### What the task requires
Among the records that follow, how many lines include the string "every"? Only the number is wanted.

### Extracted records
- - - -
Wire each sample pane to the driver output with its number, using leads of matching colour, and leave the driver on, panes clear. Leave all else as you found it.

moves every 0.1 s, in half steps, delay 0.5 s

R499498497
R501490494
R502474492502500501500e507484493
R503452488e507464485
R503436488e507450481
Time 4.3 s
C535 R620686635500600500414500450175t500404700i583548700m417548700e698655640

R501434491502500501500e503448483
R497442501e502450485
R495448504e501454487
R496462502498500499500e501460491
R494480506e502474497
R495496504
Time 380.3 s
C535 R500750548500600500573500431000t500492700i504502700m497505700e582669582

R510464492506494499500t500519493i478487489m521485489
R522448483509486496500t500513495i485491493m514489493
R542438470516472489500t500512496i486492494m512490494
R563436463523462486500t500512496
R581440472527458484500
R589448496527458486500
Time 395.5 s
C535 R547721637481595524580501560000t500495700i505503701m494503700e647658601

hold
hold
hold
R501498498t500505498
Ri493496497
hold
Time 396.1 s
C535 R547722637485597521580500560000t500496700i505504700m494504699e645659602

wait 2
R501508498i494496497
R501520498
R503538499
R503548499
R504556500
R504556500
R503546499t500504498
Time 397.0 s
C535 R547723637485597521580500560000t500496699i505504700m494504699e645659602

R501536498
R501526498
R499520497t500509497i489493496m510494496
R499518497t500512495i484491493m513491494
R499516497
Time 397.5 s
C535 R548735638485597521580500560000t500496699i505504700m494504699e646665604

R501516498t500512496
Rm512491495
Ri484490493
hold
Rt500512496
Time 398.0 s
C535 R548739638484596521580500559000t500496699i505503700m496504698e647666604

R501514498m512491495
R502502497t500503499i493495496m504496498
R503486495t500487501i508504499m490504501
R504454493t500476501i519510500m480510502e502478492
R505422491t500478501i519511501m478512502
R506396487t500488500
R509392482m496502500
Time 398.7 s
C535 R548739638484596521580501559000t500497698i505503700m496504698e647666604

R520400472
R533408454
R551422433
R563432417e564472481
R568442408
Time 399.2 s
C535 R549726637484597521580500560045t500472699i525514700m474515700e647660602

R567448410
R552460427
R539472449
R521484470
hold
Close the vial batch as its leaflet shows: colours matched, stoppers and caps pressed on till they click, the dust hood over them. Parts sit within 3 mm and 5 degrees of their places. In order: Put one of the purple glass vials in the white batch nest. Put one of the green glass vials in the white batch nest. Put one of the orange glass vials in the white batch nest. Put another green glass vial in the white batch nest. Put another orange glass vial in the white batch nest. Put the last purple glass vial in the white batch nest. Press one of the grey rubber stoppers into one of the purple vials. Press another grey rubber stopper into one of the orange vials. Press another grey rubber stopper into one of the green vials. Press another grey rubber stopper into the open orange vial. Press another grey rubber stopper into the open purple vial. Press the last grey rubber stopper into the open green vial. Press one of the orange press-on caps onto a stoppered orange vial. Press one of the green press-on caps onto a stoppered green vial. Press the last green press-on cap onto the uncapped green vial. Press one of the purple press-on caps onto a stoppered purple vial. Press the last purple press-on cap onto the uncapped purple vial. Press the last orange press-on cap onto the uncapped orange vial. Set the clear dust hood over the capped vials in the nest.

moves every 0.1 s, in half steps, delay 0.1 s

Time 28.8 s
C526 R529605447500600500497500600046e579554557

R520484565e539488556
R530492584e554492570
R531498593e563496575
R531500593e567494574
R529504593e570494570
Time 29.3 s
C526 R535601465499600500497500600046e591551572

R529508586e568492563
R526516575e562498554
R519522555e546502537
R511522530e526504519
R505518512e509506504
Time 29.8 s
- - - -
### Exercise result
2